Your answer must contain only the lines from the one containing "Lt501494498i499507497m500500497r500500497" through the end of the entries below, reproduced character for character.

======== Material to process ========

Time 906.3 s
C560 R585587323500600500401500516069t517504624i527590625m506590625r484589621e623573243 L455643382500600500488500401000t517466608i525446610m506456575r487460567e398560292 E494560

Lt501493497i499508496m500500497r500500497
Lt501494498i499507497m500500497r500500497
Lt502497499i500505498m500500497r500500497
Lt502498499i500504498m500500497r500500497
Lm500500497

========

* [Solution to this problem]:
Lt501494498i499507497m500500497r500500497
Lt502497499i500505498m500500497r500500497
Lt502498499i500504498m500500497r500500497
Lm500500497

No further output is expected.